House Acts To Keep 'God' In Pledge

Student recites Pledge of Allegiance, with US Constitution AP

In an election year move not likely to become law, the House voted Thursday to prevent the U.S. Supreme Court from taking the words "under God" out of the Pledge of Allegiance, reports CBS News Correspondent Bob Fuss.

In a politically and emotionally charged debate, Democrats said majority Republicans in the chamber were debasing the Constitution in order to force a vote that could hurt Democrats in the election.

Supporters insisted that Congress has always had authority to limit federal court jurisdiction, and the legislation is needed to protect an affirmation of religion that is part of the national heritage.

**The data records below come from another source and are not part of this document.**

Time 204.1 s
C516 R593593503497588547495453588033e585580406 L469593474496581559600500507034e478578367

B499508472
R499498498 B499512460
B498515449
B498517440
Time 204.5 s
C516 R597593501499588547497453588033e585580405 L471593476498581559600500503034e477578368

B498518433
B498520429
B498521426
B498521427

The bill, which was passed 247-173, would prohibit federal courts, including the Supreme Court, from hearing cases involving the pledge and its recitation and would prevent federal courts from striking the words "under God" from the pledge.

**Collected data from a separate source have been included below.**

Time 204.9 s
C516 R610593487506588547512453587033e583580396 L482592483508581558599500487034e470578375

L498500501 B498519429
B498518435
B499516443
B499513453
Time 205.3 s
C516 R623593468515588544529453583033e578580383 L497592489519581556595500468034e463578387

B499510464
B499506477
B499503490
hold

The legislation has little chance of advancing in the Senate this year, but it laid down another marker for politicians seeking to differentiate themselves from their election opponents on the volatile social issues of the day. Other "wedge" issues that have or could come up before the election include gay marriage and flag burning.

The Supreme Court in June dismissed, on a technicality, a 2002 federal court decision that the religious reference made the pledge unconstitutional.

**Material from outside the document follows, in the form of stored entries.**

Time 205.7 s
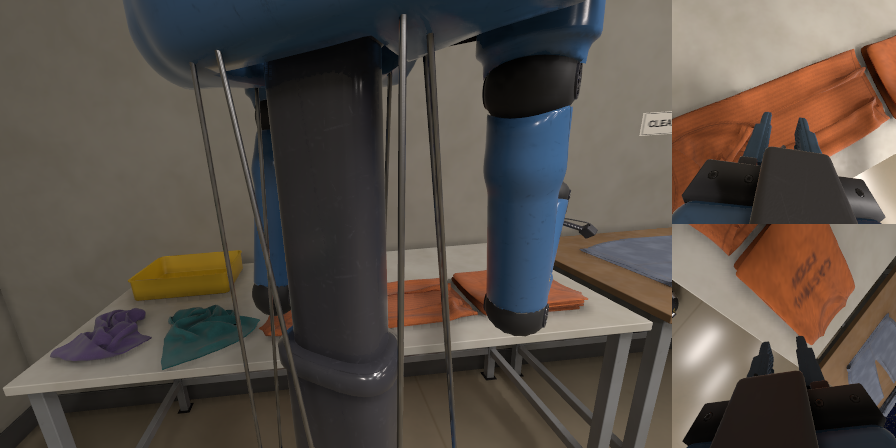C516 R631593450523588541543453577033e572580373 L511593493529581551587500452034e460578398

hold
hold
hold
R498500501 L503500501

Rep. Todd Akin, R-Mo., the author of the amendment on legislation before the House Thursday, said the high court is likely to rule differently if it considers the substance of the case and "if we allow activist judges to start creating law and say that it is wrong to somehow allow schoolchildren to say 'under God' in the pledge."

In such a scenario, Akin said, Congress will have "emasculated the very heart of what America has always been about."